Grounding Language Model with Chunking-Free In-Context Retrieval

TL;DR

This work addresses grounding in Retrieval-Augmented Generation by removing the need for document chunking. It introduces CFIC, a chunking-free in-context retrieval framework that uses transformer hidden states to directly generate precise grounding text, guided by Constrained Sentence Prefix Decoding and Skip Decoding to improve efficiency and fidelity. CFIC is trained via Supervised Fine-Tuning on self-constructed long-context data and evaluated on LongBench open QA tasks, where it significantly outperforms chunking-based baselines and other chunking-free methods, demonstrating strong grounding and QA performance with up to 32k context. The approach offers a practical, scalable solution for grounding in RAG systems and highlights the importance of targeted evidence retrieval for accurate, faithful responses in knowledge-intensive tasks.

Abstract

This paper presents a novel Chunking-Free In-Context (CFIC) retrieval approach, specifically tailored for Retrieval-Augmented Generation (RAG) systems. Traditional RAG systems often struggle with grounding responses using precise evidence text due to the challenges of processing lengthy documents and filtering out irrelevant content. Commonly employed solutions, such as document chunking and adapting language models to handle longer contexts, have their limitations. These methods either disrupt the semantic coherence of the text or fail to effectively address the issues of noise and inaccuracy in evidence retrieval. CFIC addresses these challenges by circumventing the conventional chunking process. It utilizes the encoded hidden states of documents for in-context retrieval, employing auto-aggressive decoding to accurately identify the specific evidence text required for user queries, eliminating the need for chunking.
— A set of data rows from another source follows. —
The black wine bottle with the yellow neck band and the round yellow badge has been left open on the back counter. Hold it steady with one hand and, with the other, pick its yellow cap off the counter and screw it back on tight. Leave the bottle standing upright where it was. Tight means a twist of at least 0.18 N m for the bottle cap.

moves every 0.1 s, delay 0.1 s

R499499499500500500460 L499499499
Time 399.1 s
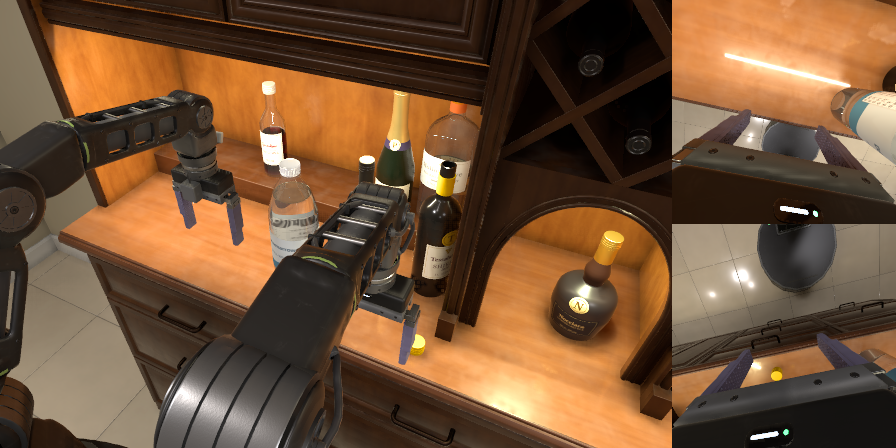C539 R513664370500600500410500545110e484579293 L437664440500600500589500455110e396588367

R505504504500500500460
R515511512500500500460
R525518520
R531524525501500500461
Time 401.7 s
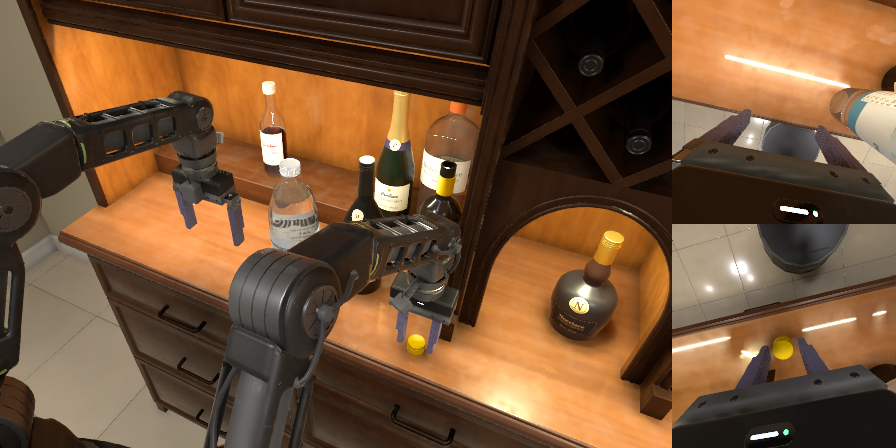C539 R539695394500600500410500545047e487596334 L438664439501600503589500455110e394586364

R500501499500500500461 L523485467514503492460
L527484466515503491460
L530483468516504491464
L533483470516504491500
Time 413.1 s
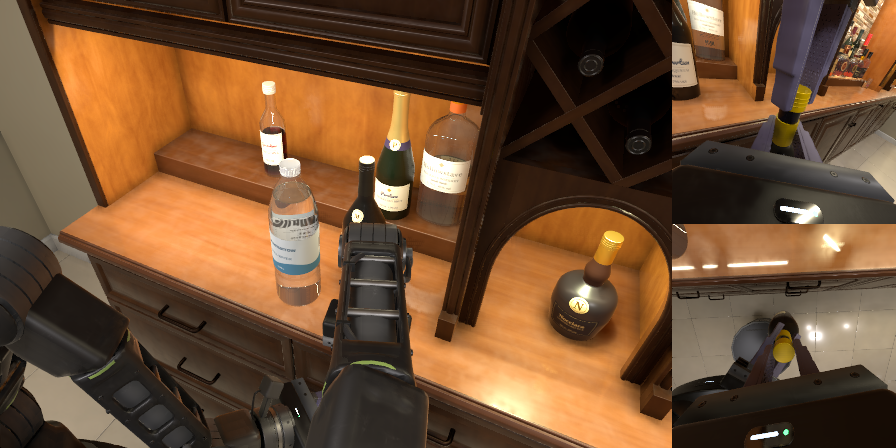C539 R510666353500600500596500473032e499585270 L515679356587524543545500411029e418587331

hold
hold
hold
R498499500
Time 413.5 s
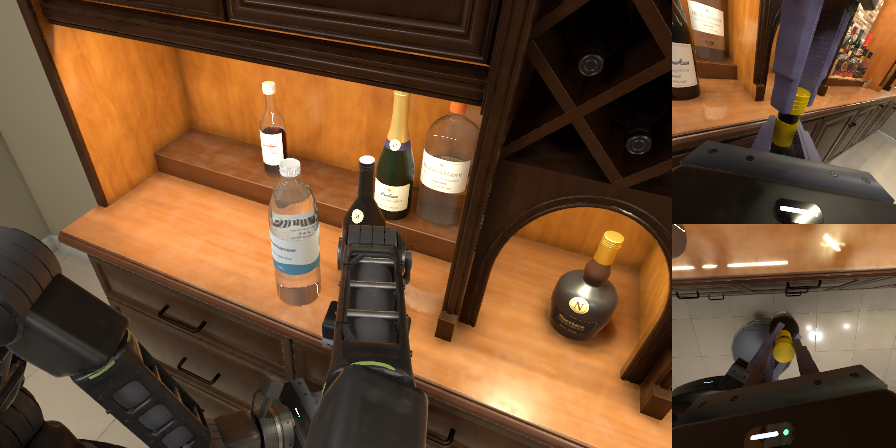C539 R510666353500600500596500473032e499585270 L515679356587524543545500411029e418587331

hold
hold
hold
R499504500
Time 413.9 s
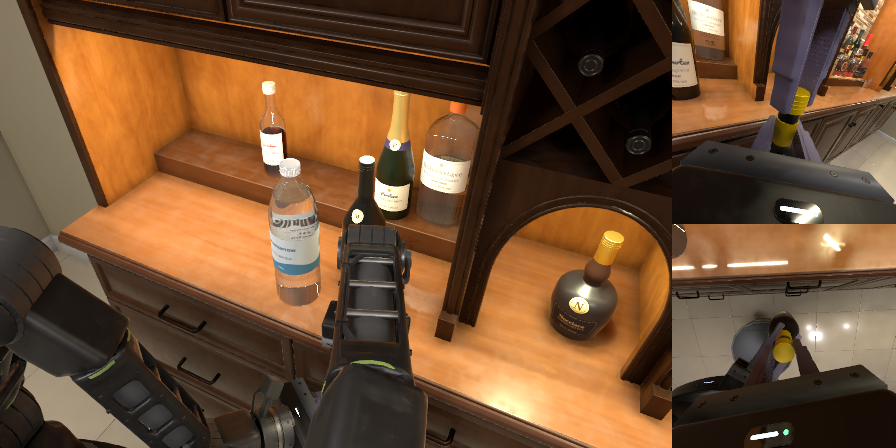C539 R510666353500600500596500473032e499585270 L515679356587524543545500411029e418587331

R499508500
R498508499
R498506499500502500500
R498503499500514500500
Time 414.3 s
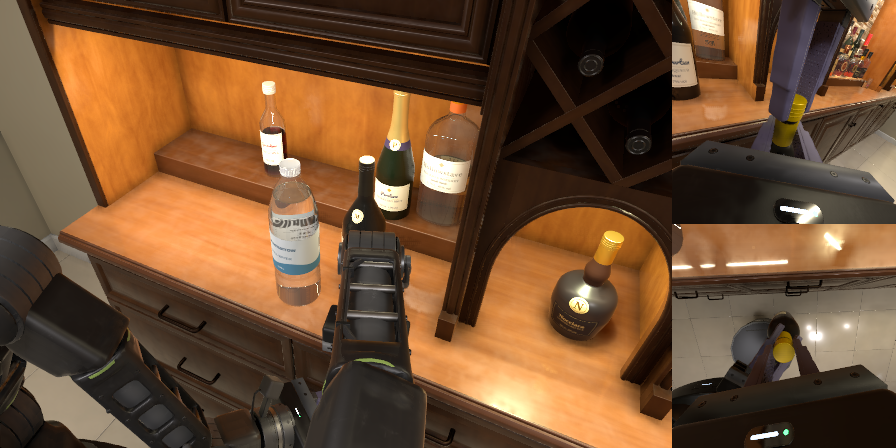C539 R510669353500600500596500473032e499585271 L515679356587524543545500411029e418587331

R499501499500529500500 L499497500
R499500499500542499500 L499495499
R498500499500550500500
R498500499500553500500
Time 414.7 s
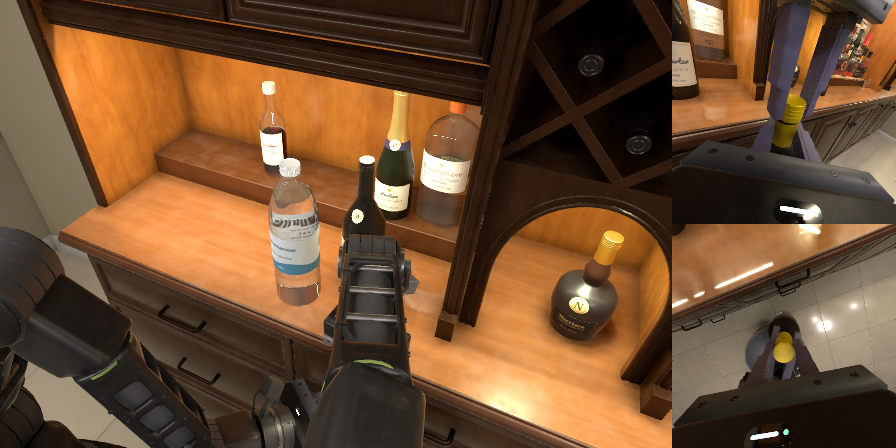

CFIC is further enhanced by incorporating two decoding strategies, namely Constrained Sentence Prefix Decoding and Skip Decoding. These strategies not only improve the efficiency of the retrieval process but also ensure that the fidelity of the generated grounding text evidence is maintained. Our evaluations of CFIC on a range of open QA datasets demonstrate its superiority in retrieving relevant and accurate evidence, offering a significant improvement over traditional methods. By doing away with the need for document chunking, CFIC presents a more streamlined, effective, and efficient retrieval solution, making it a valuable advancement in the field of RAG systems.
Paper Structure (20 sections, 8 equations, 3 figures, 5 tables)

This paper contains 20 sections, 8 equations, 3 figures, 5 tables.

Figures (3)

  • Figure 1: Comparison of Chunking-Based and Chunking-Free Methods. The left panel illustrates the chunking-based method, involving chunking a lengthy document into smaller passages followed by refinement through passage ranking. The right panel depicts the chunking-free method proposed in this paper, where grounding text is directly decoded by LLMs without the need for document chunking.
  • Figure 2: Overview of the proposed method: CFIC. The middle part shows the Constrained Sentence Prefix Decoding strategy which ensures the generated text prefixes originate from the input article. The right part shows the Skip Decoding strategy which bypasses decoding the intermediate tokens while terminating generation at the position with the best likelihood of [eos] token. Gray tokens in the figure are bypassed during generation.
  • Figure 3: The choice of Maximum Decoding Length.